By MISAEL VIRGEN
EL NUEVO SOL
Since 1994, 10,000 people have died trying to cross the border between the United States and Mexico, according to Enrique Morones, founder of Border Angels.
Founded in 1986, Border Angels is a non-profit organization dedicated to providing humanitarian assistance to undocumented immigrants. They initially started helping the undocumented community by bringing food and water to immigrants who were living in the canyons of North County San Diego.
Among those who have attempted the journey are men, women and children. It is common for migrants to pay an expensive price for smugglers to take them through the trek, nonetheless, due to harsh weather conditions and tough terrain, many lose their lives in the attempt to make it across.
Morones said that there are two main reasons why people migrate to the United States – to look for better economic opportunity and for family reunification.
Their operation expanded when Morones and the volunteers started going out to the desert to place water near the recently constructed wall dividing the United States and Mexico, also known as Operation Gatekeeper. “Before Operation Gatekeeper, one or two people died every month,” said Morones. “After Operation Gatekeeper, one or two people die every day.”
The organization is a faith based group whose mission reads, “When I was hungry, who gave me to eat? When I was thirsty, who gave me to drink?” – Matthew 25:35. “After all, we are all of the same race, the human race,” said Morones. “It is important that we treat each other with dignity and respect.”
Border Angels is also known for attending a cemetery in Holtville, Calif. to pray and place crosses that read “no olvidados” (not forgotten) on the graves of the 700 unidentified migrants that have been laid to rest there.

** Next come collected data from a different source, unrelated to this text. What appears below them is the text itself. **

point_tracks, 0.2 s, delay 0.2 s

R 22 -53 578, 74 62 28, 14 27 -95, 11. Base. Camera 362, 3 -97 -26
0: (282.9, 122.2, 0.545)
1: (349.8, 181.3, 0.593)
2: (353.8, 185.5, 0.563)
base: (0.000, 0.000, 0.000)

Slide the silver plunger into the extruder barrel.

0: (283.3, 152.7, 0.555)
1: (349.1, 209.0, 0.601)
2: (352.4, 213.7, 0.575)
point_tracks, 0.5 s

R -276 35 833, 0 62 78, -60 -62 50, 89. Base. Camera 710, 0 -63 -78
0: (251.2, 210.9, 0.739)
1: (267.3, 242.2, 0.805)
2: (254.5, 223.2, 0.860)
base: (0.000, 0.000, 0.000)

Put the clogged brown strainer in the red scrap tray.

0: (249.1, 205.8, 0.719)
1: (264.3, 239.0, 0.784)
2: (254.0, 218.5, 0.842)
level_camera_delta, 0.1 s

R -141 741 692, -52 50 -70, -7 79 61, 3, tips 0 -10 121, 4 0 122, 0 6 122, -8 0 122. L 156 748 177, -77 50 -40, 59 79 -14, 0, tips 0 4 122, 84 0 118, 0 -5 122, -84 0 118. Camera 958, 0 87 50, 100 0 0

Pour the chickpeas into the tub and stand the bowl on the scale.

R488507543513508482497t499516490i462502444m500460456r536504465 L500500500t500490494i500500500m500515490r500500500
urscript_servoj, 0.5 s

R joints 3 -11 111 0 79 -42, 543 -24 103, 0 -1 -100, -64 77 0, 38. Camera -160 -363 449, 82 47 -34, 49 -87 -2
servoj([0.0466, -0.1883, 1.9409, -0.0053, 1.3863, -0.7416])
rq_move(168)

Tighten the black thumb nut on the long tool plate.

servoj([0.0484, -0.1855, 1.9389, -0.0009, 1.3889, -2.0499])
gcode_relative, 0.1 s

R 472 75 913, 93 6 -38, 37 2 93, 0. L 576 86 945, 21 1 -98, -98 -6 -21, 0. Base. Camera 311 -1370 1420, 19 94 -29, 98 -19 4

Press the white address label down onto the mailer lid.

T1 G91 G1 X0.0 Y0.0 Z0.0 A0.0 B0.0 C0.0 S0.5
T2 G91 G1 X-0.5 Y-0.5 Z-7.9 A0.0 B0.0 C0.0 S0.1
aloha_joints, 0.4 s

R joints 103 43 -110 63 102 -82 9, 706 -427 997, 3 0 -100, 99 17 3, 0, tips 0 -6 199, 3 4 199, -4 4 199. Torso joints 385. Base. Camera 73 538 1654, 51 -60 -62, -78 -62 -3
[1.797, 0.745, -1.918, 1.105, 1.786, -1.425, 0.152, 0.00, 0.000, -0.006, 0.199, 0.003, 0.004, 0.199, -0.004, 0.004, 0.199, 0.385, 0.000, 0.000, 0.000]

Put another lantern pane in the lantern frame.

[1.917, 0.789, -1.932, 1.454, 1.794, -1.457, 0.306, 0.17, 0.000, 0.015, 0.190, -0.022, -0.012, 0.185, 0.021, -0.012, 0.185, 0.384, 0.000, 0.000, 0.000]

Since 2006, Morones and the volunteers have taken to the streets once a year in a caravan across the country to inform people about border realities and the necessary steps needed to have humane immigration. The organization continues to educate citizens and government dignitaries on the status of weather related deaths and racial discrimination.
“This is happening everyday… and that’s why it’s important that we all help make a difference, because the person that’s going to make a difference is the person that we look at in the mirror everyday,” said Morones.